NAS-FPN: Learning Scalable Feature Pyramid Architecture for Object Detection
This work addresses the need for automated and efficient feature pyramid designs in object detection, offering incremental improvements in accuracy and speed for applications like mobile vision.
The paper tackles the problem of manually designing feature pyramid networks for object detection by using Neural Architecture Search to discover a scalable architecture, NAS-FPN, which improves mobile detection accuracy by 2 AP and achieves 48.3 AP with less computation time than Mask R-CNN.

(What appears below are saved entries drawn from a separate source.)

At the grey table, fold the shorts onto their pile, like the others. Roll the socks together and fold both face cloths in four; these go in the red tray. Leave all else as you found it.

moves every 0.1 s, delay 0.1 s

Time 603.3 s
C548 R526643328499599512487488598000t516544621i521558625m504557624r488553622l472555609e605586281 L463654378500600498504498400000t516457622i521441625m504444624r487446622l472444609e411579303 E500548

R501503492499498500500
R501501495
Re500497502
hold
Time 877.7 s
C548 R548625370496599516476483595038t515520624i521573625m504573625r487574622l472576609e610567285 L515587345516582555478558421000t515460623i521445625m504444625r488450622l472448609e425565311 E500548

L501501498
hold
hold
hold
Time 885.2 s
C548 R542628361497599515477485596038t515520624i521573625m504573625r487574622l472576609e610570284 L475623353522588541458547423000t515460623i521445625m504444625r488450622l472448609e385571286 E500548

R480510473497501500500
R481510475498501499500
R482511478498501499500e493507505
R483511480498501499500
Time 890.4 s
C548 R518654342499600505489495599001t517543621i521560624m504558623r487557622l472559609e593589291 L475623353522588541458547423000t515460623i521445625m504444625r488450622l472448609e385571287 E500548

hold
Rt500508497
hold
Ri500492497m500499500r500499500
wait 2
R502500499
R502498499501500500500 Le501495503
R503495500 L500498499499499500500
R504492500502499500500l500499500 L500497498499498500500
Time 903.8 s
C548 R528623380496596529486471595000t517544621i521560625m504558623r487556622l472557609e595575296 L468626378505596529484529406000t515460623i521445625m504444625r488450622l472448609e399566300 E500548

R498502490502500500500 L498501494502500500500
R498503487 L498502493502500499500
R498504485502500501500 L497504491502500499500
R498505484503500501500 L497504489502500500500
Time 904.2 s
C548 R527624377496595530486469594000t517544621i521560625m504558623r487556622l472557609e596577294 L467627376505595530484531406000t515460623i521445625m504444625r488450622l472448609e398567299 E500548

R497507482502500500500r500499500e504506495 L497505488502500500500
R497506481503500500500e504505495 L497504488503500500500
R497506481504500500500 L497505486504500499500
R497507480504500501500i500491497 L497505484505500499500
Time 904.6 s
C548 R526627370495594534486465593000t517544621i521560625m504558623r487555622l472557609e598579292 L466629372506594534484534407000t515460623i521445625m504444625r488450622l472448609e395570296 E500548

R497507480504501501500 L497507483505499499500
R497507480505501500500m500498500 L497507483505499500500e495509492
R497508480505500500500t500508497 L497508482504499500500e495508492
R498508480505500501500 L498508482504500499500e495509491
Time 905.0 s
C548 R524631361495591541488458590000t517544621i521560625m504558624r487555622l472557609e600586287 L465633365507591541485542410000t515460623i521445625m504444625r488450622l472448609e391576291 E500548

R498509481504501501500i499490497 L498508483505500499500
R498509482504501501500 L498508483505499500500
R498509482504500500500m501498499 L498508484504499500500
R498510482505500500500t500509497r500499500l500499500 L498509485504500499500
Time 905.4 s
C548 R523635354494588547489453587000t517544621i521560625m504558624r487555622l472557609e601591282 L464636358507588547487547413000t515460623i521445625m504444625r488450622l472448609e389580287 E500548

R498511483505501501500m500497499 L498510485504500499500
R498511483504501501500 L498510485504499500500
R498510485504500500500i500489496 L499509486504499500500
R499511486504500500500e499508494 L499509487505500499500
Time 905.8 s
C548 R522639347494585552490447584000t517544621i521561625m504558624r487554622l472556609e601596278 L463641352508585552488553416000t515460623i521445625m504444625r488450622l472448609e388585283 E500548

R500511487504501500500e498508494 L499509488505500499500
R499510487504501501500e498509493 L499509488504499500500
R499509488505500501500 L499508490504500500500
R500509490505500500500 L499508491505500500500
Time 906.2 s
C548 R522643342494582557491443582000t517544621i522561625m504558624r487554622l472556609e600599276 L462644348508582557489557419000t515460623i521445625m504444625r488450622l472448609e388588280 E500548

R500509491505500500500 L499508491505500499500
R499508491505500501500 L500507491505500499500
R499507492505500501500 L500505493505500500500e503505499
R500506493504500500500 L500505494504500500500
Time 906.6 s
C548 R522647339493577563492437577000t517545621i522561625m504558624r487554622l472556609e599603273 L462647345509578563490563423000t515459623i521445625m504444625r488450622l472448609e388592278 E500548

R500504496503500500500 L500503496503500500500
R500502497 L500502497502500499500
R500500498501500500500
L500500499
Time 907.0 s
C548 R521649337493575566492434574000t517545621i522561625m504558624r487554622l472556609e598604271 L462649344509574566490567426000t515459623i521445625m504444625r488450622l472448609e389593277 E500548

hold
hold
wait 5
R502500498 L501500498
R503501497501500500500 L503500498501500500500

Current state-of-the-art convolutional architectures for object detection are manually designed. Here we aim to learn a better architecture of feature pyramid network for object detection. We adopt Neural Architecture Search and discover a new feature pyramid architecture in a novel scalable search space covering all cross-scale connections. The discovered architecture, named NAS-FPN, consists of a combination of top-down and bottom-up connections to fuse features across scales. NAS-FPN, combined with various backbone models in the RetinaNet framework, achieves better accuracy and latency tradeoff compared to state-of-the-art object detection models. NAS-FPN improves mobile detection accuracy by 2 AP compared to state-of-the-art SSDLite with MobileNetV2 model in [32] and achieves 48.3 AP which surpasses Mask R-CNN [10] detection accuracy with less computation time.